The problem with THIS law is that bad people are not supposed to have guns anyway, so making a law that says bad people cant bring guns into the park is so foolish of a law that they wont make it. Instead, what they do is say, everyone cant bring a gun into the park which is taking away the rights of the law-abiding with prior restraint assuming that even good people with guns will do something bad with them.
Minky,
~The main problem with your logic, is that the laws are usually constructed in a manner that coincides with state and federal guidelines, and are designed to facilitate the incarceration of an active criminal. In the case of Seattles gun bans, this is in clear violation of the States preemption and will have no impact on the criminal element, yet has potential to turn good citizens into law breakers. You mention illegal gun ownership .. however, guns are not illegal to own (except by criminals that we have established will not obey this law). The only people that will be curtailed will be the legitimate citizens who would be your on site protectors during a violent incident. The police will arrive AFTER the criminal shoots people, and will look for the murderer. So back to logic, we should be very leery of any lower government entity that enacts laws that are clearly against the states preemption, and goes against federal constitution.
Continued ....
~ To claim otherwise would be akin to embracing a totalitarian protocol that will eventually consume your freedoms to speak, think, or have privacy of any sort. Your legitimate gun owners are not the ones to fear, they are the protectors of freedom, and it is us who have taken it upon ourselves to embrace the turmoil of keeping freedoms flame alive. We mean no ill intentions, and have only the soverenty of our state and nation to stay our side, as those of your kind have abandon us and the American ways.
Continued ....
~ To claim otherwise would be akin to embracing a totalitarian protocol that will eventually consume your freedoms to speak, think, or have privacy of any sort. Your legitimate gun owners are not the ones to fear, they are the protectors of freedom, and it is us who have taken it upon ourselves to embrace the turmoil of keeping freedoms flame alive. We mean no ill intentions, and have only the soverenty of our state and nation to stay our side, as those of your kind have abandon us and the American ways.
Minky -
It's your logic that is flawed. Shooting people with no good cause is also already illegal and properly so. Merely carrying a weapon should NOT be illegal, since they may be used defensively in the event a criminal decides to use them to commit an assault.
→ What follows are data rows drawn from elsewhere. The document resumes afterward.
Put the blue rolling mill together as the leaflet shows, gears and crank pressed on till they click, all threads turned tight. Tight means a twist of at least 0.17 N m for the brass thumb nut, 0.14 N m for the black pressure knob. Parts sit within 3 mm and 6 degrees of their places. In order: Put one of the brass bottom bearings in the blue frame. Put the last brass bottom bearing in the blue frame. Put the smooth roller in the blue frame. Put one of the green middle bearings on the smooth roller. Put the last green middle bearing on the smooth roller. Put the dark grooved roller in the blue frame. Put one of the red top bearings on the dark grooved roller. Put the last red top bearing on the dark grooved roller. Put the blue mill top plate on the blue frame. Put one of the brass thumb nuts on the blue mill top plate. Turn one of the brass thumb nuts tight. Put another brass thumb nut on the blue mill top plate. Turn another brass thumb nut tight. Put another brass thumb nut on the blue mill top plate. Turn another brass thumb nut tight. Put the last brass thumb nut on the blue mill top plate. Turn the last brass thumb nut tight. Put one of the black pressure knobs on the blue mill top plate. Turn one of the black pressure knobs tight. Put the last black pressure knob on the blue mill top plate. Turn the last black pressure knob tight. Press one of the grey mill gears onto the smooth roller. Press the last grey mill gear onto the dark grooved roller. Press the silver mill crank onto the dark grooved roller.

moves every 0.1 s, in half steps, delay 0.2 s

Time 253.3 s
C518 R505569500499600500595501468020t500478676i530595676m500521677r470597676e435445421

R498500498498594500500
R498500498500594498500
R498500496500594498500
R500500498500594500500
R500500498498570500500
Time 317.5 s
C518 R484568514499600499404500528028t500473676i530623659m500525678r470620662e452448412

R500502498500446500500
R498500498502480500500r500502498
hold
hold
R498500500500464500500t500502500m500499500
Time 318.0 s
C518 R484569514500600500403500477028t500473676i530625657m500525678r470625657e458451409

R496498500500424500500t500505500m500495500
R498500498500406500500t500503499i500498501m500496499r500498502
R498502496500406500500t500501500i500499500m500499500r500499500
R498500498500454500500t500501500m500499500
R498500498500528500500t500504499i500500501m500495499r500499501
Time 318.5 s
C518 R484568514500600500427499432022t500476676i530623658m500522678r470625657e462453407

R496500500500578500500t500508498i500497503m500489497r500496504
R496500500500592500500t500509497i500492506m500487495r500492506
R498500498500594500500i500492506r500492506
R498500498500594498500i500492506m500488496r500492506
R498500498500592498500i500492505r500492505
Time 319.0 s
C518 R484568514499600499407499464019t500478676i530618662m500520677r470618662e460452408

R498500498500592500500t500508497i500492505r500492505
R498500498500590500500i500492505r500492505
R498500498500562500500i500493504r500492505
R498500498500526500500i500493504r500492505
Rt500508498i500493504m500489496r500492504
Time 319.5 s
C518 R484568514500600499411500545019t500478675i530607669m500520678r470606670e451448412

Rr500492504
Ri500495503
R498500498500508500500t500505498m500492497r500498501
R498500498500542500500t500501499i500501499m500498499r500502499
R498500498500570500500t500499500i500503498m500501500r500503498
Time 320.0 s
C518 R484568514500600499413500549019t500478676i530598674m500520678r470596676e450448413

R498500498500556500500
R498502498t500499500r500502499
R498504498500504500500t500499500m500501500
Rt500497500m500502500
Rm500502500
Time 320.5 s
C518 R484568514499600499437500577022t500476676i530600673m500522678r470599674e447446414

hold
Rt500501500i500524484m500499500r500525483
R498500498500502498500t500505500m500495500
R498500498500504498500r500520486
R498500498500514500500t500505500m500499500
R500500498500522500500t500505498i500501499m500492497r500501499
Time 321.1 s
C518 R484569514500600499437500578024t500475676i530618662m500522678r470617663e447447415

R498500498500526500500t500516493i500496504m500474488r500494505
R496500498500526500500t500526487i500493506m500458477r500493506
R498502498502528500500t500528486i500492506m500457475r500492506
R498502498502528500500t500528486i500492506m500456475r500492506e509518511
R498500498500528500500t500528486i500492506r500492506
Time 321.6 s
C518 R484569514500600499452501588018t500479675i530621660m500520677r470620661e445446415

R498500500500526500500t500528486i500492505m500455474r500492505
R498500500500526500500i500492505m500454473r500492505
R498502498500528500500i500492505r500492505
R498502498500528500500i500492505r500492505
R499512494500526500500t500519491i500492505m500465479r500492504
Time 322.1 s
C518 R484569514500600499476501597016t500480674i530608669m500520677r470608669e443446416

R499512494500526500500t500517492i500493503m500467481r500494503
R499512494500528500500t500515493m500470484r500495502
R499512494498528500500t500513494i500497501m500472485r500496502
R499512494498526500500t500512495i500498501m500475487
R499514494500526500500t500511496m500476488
Actually, to carry the matter further, I have no problem with people possessing and using drugs as long as they don't harm others.
A sign in the park is not what any reasonable person would regard as an adequate preventive to assault of any kind. Since Seattle schools are headed toward graduating dolts with "D" averages, the average graduate a few years hence will be able to comprehend them anyway.
That major Nickels: what a genius.
Minky misunderstands how this "Rule" works in relation to the laws regarding speeding.
This is not the equivalent of "a law against speeding" it is the equivalent of a law against anybody driving on a particular stretch of road because somebody was speeding down it.
Because (in this case) one person did something while armed the assumption is that every armed person will do the same "Bad" thing. This is called "Prior Restraint" and what that does is makes rules against everybody doing something just because somebody might misbehave in some other way while doing the first thing. In the US we are not allowed to make laws like that.